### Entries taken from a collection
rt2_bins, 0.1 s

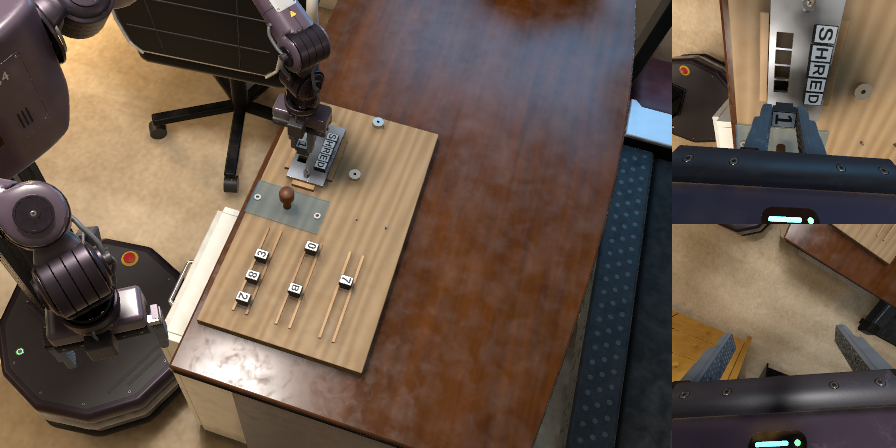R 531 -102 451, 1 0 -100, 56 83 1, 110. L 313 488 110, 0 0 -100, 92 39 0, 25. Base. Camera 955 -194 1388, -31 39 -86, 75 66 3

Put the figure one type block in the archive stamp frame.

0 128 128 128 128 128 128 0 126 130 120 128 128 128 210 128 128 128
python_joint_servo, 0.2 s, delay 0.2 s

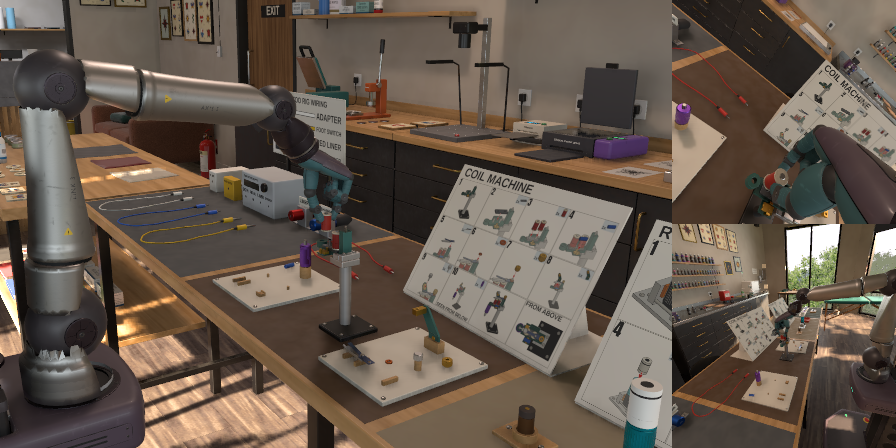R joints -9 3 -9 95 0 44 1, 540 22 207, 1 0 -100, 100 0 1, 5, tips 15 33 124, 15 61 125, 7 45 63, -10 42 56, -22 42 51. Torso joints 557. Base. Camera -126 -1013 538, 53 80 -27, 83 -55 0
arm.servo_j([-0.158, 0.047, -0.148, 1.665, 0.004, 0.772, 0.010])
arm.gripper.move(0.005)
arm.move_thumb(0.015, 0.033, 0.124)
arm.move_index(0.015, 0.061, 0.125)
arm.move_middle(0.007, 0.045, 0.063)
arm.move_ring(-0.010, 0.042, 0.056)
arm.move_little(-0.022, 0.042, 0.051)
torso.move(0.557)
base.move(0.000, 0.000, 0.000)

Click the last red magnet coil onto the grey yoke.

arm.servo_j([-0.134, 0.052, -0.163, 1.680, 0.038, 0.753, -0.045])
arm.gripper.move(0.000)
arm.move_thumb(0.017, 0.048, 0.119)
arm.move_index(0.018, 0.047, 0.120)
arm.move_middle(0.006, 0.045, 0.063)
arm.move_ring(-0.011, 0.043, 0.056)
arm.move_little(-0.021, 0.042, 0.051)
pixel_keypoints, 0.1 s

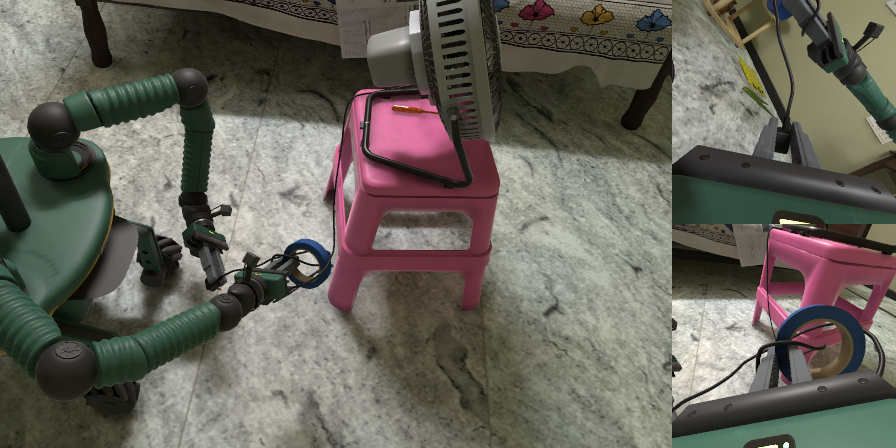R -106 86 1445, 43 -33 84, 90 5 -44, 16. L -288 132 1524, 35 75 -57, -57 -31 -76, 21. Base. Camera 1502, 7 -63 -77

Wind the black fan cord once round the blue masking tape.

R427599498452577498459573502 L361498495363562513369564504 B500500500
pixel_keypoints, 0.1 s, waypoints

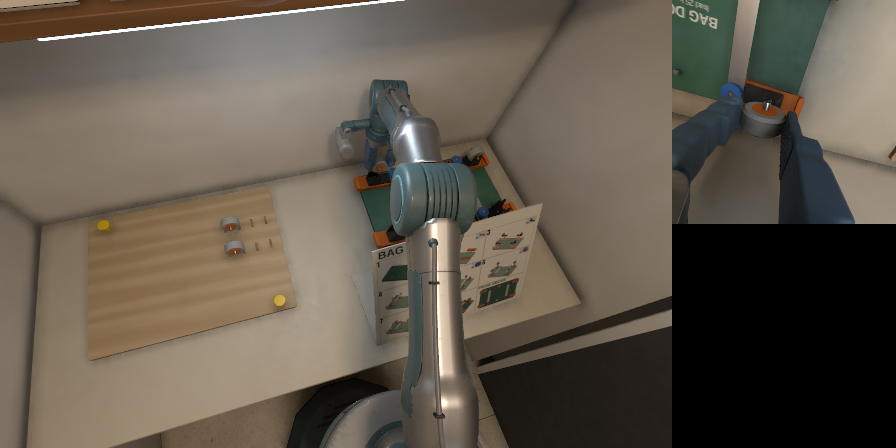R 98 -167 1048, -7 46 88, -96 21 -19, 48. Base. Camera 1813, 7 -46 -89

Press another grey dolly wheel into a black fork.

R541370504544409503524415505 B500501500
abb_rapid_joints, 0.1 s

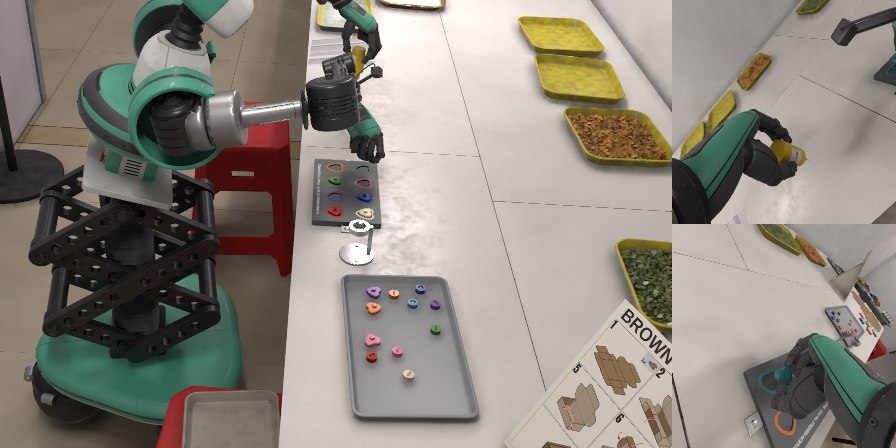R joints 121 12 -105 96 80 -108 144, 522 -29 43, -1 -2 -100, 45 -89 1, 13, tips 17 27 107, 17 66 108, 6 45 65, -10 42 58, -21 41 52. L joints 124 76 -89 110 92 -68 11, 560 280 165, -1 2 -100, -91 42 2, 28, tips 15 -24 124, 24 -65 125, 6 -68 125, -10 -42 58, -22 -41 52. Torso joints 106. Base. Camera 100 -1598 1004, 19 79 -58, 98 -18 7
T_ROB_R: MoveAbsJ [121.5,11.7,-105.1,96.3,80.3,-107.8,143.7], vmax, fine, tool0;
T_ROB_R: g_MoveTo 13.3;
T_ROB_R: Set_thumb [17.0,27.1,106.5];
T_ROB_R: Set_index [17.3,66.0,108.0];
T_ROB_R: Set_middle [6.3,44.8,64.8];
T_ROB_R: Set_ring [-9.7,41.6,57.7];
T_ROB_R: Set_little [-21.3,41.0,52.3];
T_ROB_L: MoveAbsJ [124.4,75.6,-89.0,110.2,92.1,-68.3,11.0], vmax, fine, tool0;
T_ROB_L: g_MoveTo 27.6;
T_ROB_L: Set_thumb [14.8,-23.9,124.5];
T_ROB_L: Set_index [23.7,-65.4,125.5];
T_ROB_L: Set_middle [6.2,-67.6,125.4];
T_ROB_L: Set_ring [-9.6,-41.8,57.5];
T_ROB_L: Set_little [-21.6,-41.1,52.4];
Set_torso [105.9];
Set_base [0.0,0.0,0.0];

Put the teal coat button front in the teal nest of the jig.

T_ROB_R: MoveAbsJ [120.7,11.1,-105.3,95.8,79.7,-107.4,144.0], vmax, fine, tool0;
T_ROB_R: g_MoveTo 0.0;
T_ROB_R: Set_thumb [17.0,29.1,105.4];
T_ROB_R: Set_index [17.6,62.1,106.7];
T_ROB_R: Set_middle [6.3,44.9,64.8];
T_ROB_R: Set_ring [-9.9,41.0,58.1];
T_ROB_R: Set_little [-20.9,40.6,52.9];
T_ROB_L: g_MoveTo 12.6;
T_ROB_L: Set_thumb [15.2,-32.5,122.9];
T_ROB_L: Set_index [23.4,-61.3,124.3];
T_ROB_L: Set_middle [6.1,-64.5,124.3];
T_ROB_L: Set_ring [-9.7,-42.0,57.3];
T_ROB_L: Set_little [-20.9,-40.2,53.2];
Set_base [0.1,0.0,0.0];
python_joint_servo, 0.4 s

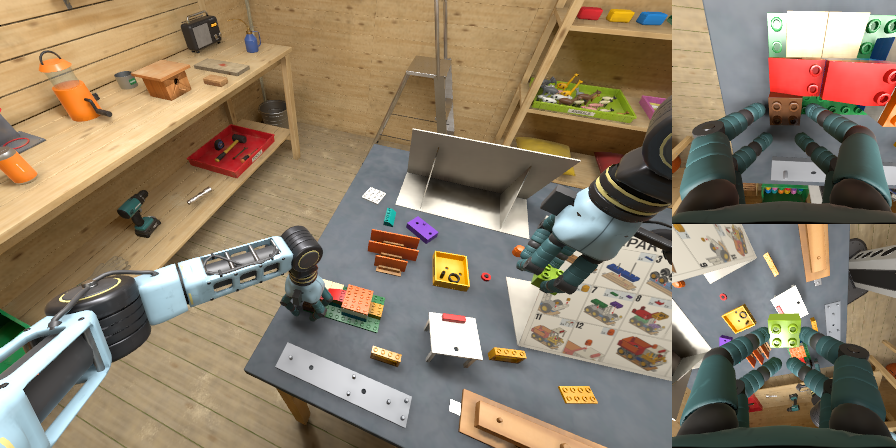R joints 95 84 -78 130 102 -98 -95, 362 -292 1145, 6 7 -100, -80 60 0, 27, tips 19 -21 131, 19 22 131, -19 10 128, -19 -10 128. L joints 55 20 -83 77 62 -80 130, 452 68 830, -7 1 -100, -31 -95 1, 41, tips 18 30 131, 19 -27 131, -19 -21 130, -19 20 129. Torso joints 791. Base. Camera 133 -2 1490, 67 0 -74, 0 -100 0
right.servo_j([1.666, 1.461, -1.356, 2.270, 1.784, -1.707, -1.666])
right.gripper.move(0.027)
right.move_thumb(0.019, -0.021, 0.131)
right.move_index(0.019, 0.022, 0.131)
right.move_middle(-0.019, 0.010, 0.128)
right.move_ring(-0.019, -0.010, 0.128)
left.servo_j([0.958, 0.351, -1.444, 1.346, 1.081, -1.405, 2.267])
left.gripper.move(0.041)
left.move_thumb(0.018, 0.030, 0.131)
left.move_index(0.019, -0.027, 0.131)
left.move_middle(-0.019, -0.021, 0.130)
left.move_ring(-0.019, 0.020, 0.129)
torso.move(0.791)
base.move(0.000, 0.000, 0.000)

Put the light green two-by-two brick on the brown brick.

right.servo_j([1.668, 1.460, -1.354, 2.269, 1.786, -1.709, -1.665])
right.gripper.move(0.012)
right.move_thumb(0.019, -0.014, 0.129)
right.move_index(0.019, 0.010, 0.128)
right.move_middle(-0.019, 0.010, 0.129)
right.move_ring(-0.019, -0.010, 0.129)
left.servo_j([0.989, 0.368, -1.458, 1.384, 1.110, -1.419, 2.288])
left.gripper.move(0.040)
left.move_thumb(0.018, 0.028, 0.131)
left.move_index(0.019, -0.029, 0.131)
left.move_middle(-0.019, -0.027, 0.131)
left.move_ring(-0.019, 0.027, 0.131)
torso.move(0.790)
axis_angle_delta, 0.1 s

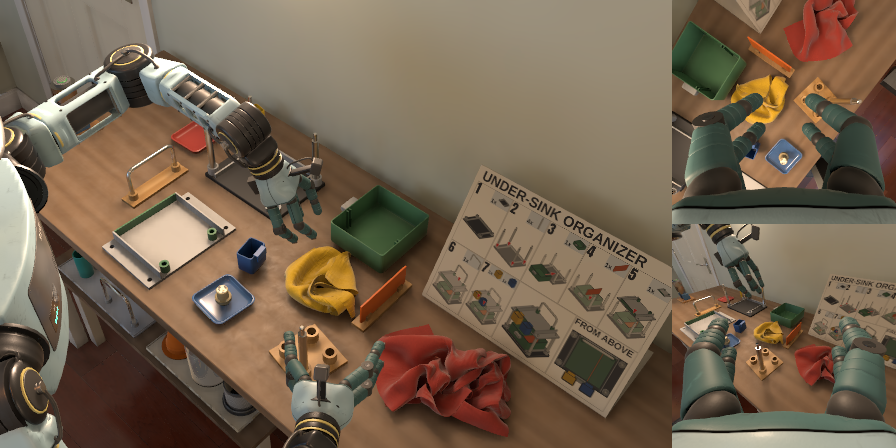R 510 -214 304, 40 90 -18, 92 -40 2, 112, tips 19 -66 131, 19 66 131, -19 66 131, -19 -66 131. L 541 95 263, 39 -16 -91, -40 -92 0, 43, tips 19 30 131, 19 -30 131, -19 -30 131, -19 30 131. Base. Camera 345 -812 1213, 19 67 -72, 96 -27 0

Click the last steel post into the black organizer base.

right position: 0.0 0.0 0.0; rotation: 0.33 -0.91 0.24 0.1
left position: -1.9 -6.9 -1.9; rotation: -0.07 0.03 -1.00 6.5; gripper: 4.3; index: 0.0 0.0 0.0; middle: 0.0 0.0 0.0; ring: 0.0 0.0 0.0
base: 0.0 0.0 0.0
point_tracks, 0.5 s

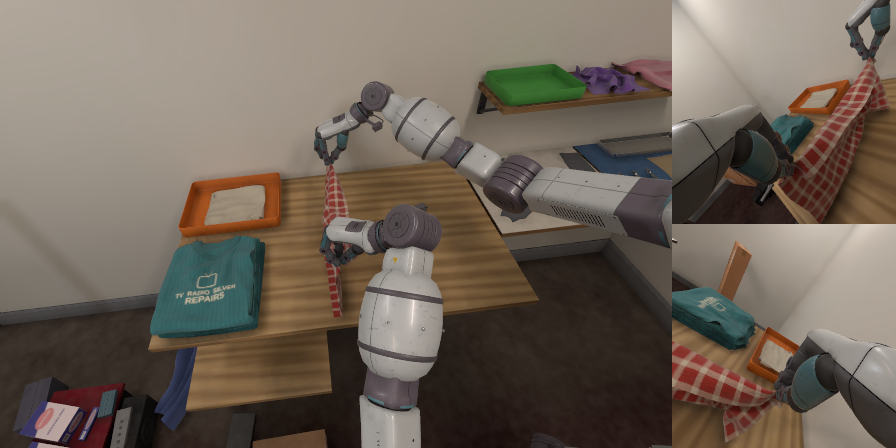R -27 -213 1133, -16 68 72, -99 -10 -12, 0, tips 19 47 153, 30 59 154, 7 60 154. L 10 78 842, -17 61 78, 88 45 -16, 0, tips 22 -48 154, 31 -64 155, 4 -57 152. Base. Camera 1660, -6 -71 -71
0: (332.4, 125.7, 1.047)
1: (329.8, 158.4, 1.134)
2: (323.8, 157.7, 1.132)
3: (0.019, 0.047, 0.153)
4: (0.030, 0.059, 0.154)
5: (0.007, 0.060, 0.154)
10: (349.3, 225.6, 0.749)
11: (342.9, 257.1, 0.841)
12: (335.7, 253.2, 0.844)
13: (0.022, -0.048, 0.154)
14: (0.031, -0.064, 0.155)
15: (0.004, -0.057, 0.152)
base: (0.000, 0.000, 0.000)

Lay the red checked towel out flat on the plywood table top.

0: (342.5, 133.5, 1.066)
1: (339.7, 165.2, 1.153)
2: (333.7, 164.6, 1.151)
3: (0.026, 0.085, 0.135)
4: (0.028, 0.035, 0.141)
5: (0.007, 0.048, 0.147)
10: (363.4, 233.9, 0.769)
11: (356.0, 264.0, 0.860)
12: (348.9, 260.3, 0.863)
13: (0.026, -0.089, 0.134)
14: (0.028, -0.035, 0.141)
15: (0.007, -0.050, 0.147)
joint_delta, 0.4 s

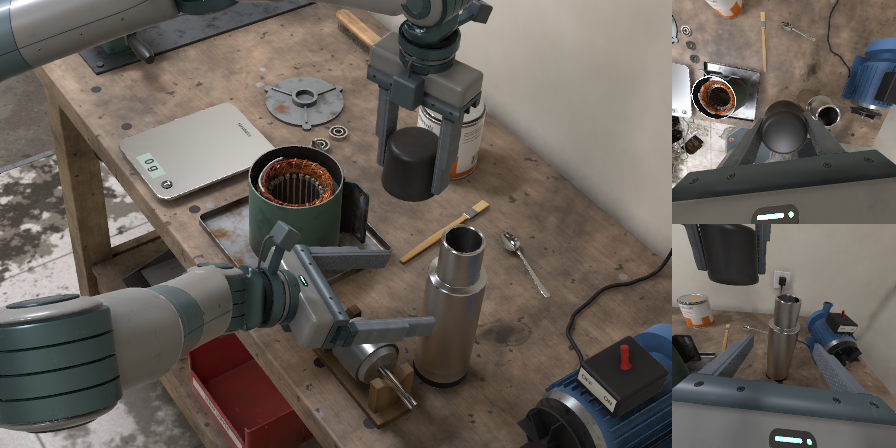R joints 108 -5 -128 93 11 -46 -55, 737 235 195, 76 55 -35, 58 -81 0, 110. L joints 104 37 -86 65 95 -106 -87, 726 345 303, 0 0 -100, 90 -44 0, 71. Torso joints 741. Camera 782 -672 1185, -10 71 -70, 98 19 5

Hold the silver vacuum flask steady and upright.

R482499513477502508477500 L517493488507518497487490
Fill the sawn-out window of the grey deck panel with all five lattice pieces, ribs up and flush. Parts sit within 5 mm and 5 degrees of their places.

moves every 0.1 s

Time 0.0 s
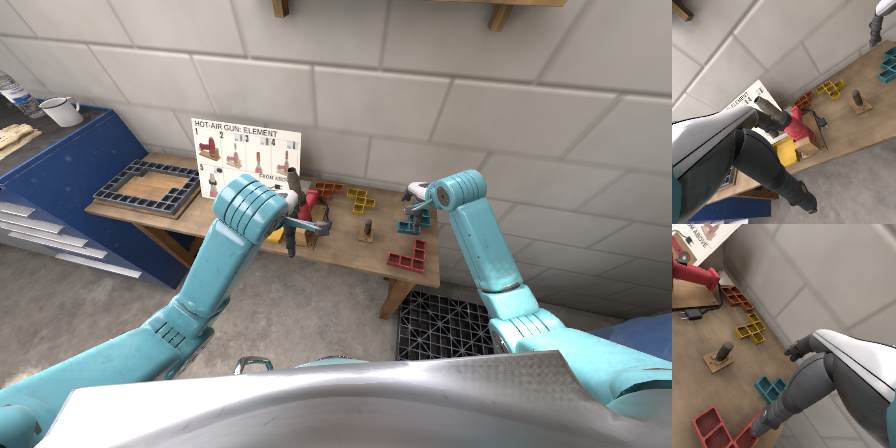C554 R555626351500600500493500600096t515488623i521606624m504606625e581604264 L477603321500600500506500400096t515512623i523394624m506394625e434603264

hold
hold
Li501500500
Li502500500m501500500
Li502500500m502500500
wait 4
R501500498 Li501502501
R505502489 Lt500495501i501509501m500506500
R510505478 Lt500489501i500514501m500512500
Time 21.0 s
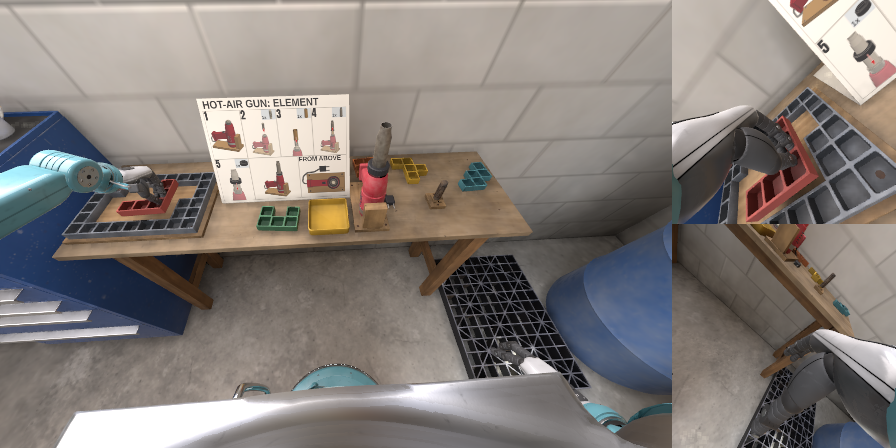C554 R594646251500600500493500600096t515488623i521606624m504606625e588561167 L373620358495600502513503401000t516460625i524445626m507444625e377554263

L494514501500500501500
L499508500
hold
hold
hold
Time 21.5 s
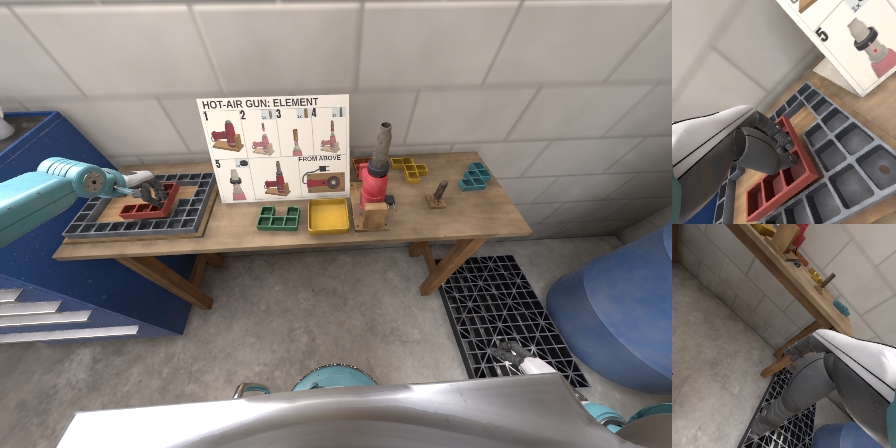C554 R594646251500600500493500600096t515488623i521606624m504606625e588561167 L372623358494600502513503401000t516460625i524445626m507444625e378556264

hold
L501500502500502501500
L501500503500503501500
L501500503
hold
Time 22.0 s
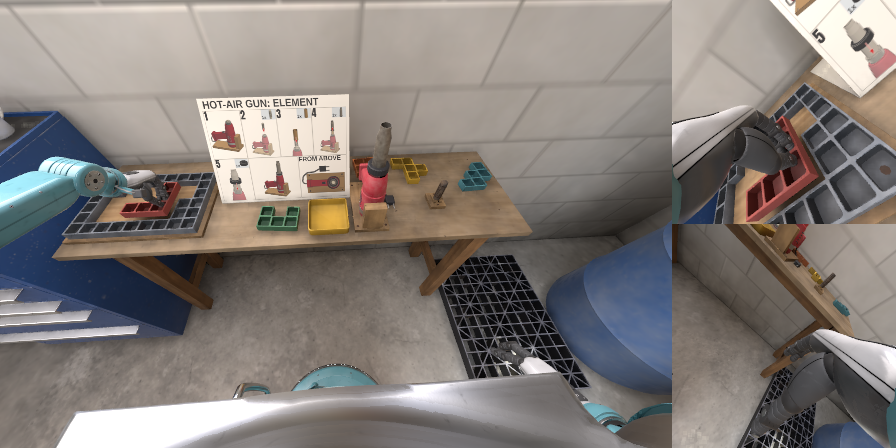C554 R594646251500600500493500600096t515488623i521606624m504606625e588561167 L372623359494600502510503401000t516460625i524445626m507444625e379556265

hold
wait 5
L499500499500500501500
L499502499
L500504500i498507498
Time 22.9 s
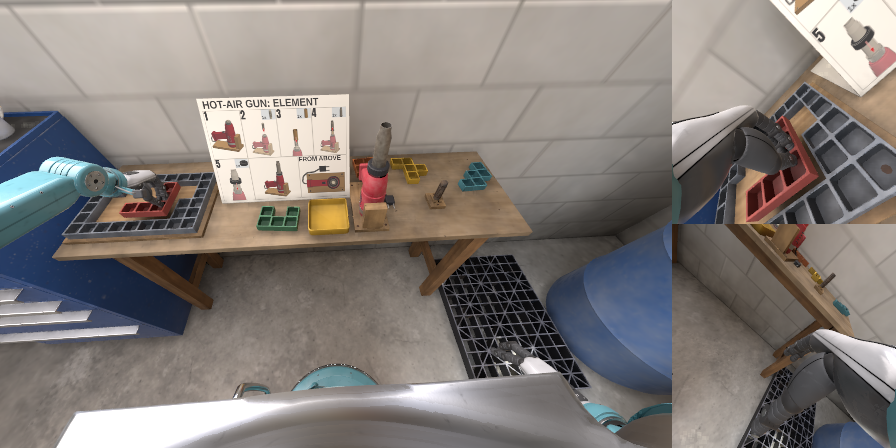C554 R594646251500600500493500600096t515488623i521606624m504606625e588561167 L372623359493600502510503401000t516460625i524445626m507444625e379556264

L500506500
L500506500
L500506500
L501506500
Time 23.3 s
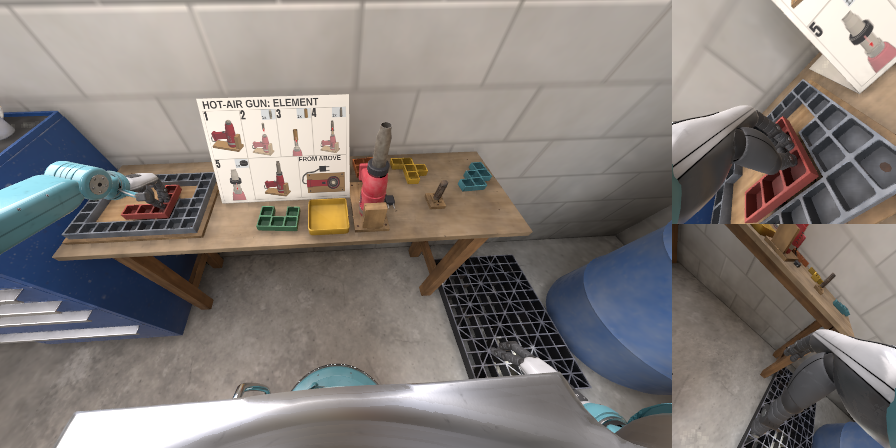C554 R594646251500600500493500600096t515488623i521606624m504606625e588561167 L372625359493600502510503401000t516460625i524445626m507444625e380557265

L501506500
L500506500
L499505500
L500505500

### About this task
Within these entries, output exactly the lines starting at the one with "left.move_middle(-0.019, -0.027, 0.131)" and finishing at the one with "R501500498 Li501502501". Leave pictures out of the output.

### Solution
left.move_middle(-0.019, -0.027, 0.131)
left.move_ring(-0.019, 0.027, 0.131)
torso.move(0.790)
axis_angle_delta, 0.1 s

R 510 -214 304, 40 90 -18, 92 -40 2, 112, tips 19 -66 131, 19 66 131, -19 66 131, -19 -66 131. L 541 95 263, 39 -16 -91, -40 -92 0, 43, tips 19 30 131, 19 -30 131, -19 -30 131, -19 30 131. Base. Camera 345 -812 1213, 19 67 -72, 96 -27 0

Click the last steel post into the black organizer base.

right position: 0.0 0.0 0.0; rotation: 0.33 -0.91 0.24 0.1
left position: -1.9 -6.9 -1.9; rotation: -0.07 0.03 -1.00 6.5; gripper: 4.3; index: 0.0 0.0 0.0; middle: 0.0 0.0 0.0; ring: 0.0 0.0 0.0
base: 0.0 0.0 0.0
point_tracks, 0.5 s

R -27 -213 1133, -16 68 72, -99 -10 -12, 0, tips 19 47 153, 30 59 154, 7 60 154. L 10 78 842, -17 61 78, 88 45 -16, 0, tips 22 -48 154, 31 -64 155, 4 -57 152. Base. Camera 1660, -6 -71 -71
0: (332.4, 125.7, 1.047)
1: (329.8, 158.4, 1.134)
2: (323.8, 157.7, 1.132)
3: (0.019, 0.047, 0.153)
4: (0.030, 0.059, 0.154)
5: (0.007, 0.060, 0.154)
10: (349.3, 225.6, 0.749)
11: (342.9, 257.1, 0.841)
12: (335.7, 253.2, 0.844)
13: (0.022, -0.048, 0.154)
14: (0.031, -0.064, 0.155)
15: (0.004, -0.057, 0.152)
base: (0.000, 0.000, 0.000)

Lay the red checked towel out flat on the plywood table top.

0: (342.5, 133.5, 1.066)
1: (339.7, 165.2, 1.153)
2: (333.7, 164.6, 1.151)
3: (0.026, 0.085, 0.135)
4: (0.028, 0.035, 0.141)
5: (0.007, 0.048, 0.147)
10: (363.4, 233.9, 0.769)
11: (356.0, 264.0, 0.860)
12: (348.9, 260.3, 0.863)
13: (0.026, -0.089, 0.134)
14: (0.028, -0.035, 0.141)
15: (0.007, -0.050, 0.147)
joint_delta, 0.4 s

R joints 108 -5 -128 93 11 -46 -55, 737 235 195, 76 55 -35, 58 -81 0, 110. L joints 104 37 -86 65 95 -106 -87, 726 345 303, 0 0 -100, 90 -44 0, 71. Torso joints 741. Camera 782 -672 1185, -10 71 -70, 98 19 5

Hold the silver vacuum flask steady and upright.

R482499513477502508477500 L517493488507518497487490
Fill the sawn-out window of the grey deck panel with all five lattice pieces, ribs up and flush. Parts sit within 5 mm and 5 degrees of their places.

moves every 0.1 s

Time 0.0 s
C554 R555626351500600500493500600096t515488623i521606624m504606625e581604264 L477603321500600500506500400096t515512623i523394624m506394625e434603264

hold
hold
Li501500500
Li502500500m501500500
Li502500500m502500500
wait 4
R501500498 Li501502501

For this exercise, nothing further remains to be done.